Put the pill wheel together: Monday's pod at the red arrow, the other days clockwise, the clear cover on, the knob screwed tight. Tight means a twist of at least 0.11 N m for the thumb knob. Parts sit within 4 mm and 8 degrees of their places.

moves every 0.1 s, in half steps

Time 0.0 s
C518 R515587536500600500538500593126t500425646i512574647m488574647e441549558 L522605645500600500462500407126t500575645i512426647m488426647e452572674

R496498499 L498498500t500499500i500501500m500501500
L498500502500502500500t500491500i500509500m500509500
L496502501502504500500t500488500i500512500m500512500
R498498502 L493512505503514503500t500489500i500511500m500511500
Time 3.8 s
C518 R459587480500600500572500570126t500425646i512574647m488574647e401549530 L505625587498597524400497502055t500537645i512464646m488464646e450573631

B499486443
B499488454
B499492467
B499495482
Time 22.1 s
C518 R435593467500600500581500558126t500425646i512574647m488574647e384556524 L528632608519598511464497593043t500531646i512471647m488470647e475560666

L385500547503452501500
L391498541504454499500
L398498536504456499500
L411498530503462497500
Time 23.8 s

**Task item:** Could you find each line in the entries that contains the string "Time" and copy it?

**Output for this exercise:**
Time 0.0 s
Time 3.8 s
Time 22.1 s
Time 23.8 s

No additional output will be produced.